Frottez-lui les mains, les tempes ; tenez, voici des sels. »
Benwick obéit, et Charles se dégageant de sa femme en un instant, ils soulevèrent Louisa, la soutinrent
entre eux deux et on fit tout ce qu’Anne avait dit, mais en vain ; Wentworth chancelant s’appuyait contre le
mur, et s’écriait dans le plus profond désespoir :
« Mon Dieu ! Son père et sa mère !
— Un médecin », dit Anne.
Ces mots semblèrent l’électriser, et se contentant d’un « Oui, oui, un médecin, immédiatement », il
s’élançait déjà, quand Anne dit vivement :
« Capitaine Wentworth, ne vaudrait-il pas mieux que ce fût le capitaine Benwick ? Il sait où demeure le
docteur. »
A tous ceux qui pouvaient encore raisonner, l’observation parut si juste, qu’en un instant, tout ceci se
passant très vite, Benwick confia le pauvre corps évanoui à son frère Charles et partit pour la ville dans la
plus extrême hâte.
Quant au groupe resté sur place, il serait difficile de dire lequel des trois qui n’avait pas perdu la tête
était le plus malheureux, de Wentworth, d’Anne ou de Charles, ce dernier, qui aimait vraiment ses sœurs,
penché sur Louisa et sanglotant, ne pouvant que porter les yeux sur son autre sœur évanouie, ou voir que sa
femme, au comble de l’hystérie, implorait une aide qu’il ne pouvait donner.
Anne, tout en s’occupant d’Henriette avec toute la force, le zèle, et la réflexion, que l’instinct lui
suggérait, s’efforçait aussi de consoler les autres par moments, essayait de calmer Marie, d’inspirer Charles,
d’apaiser les sentiments du capitaine.
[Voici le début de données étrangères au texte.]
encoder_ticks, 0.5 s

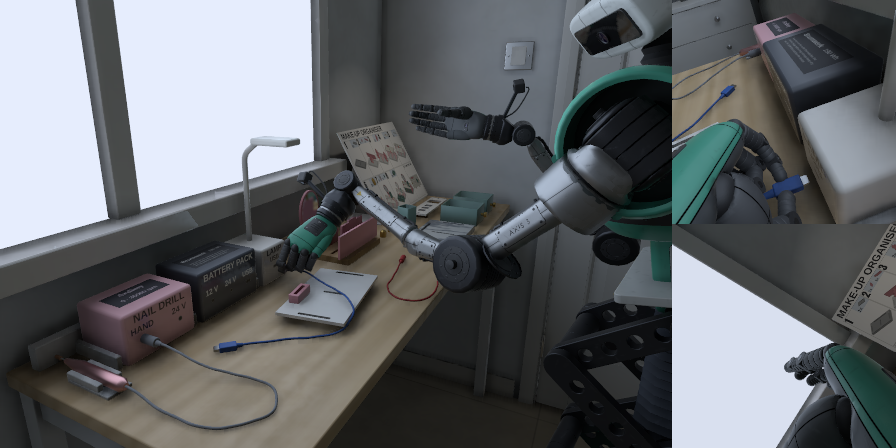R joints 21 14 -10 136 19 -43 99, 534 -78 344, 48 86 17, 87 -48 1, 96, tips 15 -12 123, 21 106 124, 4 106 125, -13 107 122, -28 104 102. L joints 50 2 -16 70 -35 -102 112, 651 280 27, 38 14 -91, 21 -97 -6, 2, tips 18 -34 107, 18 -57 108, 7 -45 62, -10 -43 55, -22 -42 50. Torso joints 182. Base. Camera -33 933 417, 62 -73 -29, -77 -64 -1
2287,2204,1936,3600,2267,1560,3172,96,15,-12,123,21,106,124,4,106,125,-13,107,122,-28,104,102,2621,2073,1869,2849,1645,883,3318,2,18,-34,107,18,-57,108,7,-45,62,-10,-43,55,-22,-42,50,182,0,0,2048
Ces deux derniers semblaient attendre d’elle de savoir ce qu’ils
devaient faire.
« Anne, Anne, s’écria Charles, que peut-on faire maintenant, au nom du ciel, que peut-on faire ? »
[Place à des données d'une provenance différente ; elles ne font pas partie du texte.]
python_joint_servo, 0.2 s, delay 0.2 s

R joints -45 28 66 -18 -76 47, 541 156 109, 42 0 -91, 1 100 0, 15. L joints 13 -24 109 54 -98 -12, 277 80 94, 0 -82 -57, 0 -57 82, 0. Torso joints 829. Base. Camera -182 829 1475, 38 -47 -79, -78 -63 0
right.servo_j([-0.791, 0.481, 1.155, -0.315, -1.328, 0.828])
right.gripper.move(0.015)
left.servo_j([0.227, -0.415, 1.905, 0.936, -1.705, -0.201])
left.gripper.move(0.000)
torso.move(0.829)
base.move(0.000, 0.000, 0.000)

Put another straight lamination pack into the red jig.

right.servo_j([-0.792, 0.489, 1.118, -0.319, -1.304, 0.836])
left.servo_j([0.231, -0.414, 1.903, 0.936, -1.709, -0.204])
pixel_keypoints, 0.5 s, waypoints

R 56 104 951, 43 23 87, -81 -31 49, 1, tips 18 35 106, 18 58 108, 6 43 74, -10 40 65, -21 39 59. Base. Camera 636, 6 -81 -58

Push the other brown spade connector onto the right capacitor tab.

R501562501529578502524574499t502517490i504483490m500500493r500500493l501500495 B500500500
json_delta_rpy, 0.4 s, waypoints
Les yeux du capitaine étaient eux aussi tournés vers elle.3
— Ne vaudrait-il pas mieux la porter à l’auberge ? Oui, j’en suis sure, portez-la doucement à l’auberge.
— Oui, oui, à l’auberge, répéta Wentworth qui, se reprenant apparemment, semblait désireux de faire
quelque chose. Je vais la porter moi-même ; Charles, prenez soin des autres. »
Le bruit de l’accident s’était bientôt répandu, et des bateliers et des ouvriers du Cobb se tenaient
rassemblés près d’eux, pour se rendre utiles au besoin, ou pour profiter au moins du spectacle d’une jeune
morte, et même de deux, la nouvelle étant deux fois plus intéressante qu’espéré. Henriette, qui bien que
partiellement revenue de son évanouissement se sentait encore impuissante, fut confiée à ceux de ces braves
hommes qui faisaient bonne impression. C’est ainsi que Anne, marchant aux côtés de Louisa, et Charles
soutenant sa femme, ils reprirent, emplis de sentiments qu’ils n’auraient su dire, le chemin qu’ils venaient
tout juste de suivre si joyeux, un moment auparavant. […]
1
Jetée-débarcadère courbe qui s’avance dans la mer à Lyme-Regis, au centre sud de l’Angleterre.
Benwick s’intéresse à la poésie romantique, celle de Wordsworth, Coleridge, Byron et Keats.
3
Wentworth était, et sera bientôt à nouveau le futur époux d’Anne, qui jusqu’à la présente scène est toujours placée en retrait.